Mesmo sem comprovação científica da eficácia da cloroquina e da hidroxicloroquina no tratamento contra a Covid-19, o Ministério da Saúde quase quintuplicou a distribuição dos remédios a estados e municípios durante a pandemia.
Ao mesmo tempo, faz uma nova tentativa de desovar na rede pública doses doadas pelos Estados Unidos que estão paradas em estoque.
Dados obtidos pela reportagem por meio da Lei de Acesso à Informação mostram que, de março a julho deste ano, já foram enviados 6,3 milhões de comprimidos de cloroquina, na dosagem de 150mg, para abastecer as unidades do SUS (Sistema Único de Saúde).
É 455% a mais do que o repassado no mesmo período do ano passado (1,14 milhão), quando a aplicação se dava apenas em terapias contra a malária e outras doenças.
Até julho, cerca de 5 milhões de comprimidos foram remetidos pela pasta só para uso em pacientes com o novo coronavírus – já são 5,6 milhões agora.
Os envios aceleraram em maio e junho, coincidindo com uma escalada na campanha do presidente Jair Bolsonaro (sem partido) em defesa do medicamento, o que levou à queda dos ministros Luiz Henrique Mandetta e Nelson Teich.
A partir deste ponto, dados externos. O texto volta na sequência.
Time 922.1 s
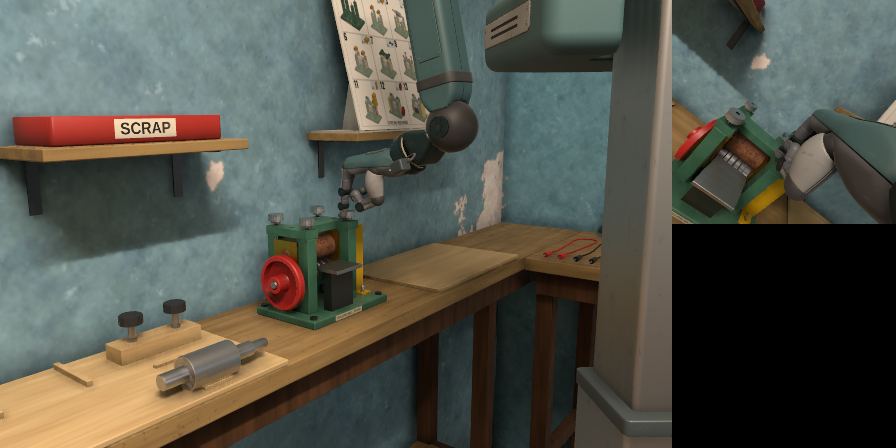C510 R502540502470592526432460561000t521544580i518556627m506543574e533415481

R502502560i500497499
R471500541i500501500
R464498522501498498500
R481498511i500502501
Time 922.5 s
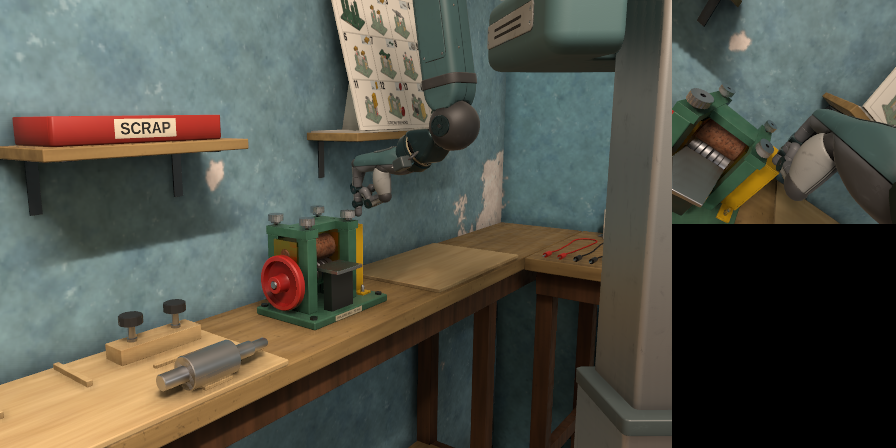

Eles eram contrários à ampliação da oferta, restrita inicialmente a casos graves. Após a saída dos dois, o ministério estendeu a indicação também para quadros leves.
Alçado ao cargo, o ministro interino da Saúde, general Eduardo Pazuello, atribui o aumento na distribuição às demandas de estados e municípios.
No entanto, dados levantados pela reportagem com secretarias estaduais de Saúde mostram que, em alguns casos, a quantidade recebida foi superior à usada na rede.
No Distrito Federal, por exemplo, só foram consumidos 36% dos comprimidos enviados até abril. No Paraná, o percentual é o mesmo.
Em São Paulo, a secretaria diz ter recebido 986 mil comprimidos, mas está devolvendo 450 mil, a pedido do ministério, para redistribuição.
Questionada sobre a devolução, a pasta estadual diz que as remessas iniciais foram definidas pelo ministério com base no número de casos confirmados de Covid-19, mas que desde maio tem informado não precisar de mais envios.
Mesma situação ocorre no Rio de Janeiro, onde a secretaria diz que não precisa de mais remessas e tem estoque para mais três meses.
Por outro lado, há também quem diga ter solicitado mais doses a pedido de municípios, caso de Minas Gerais.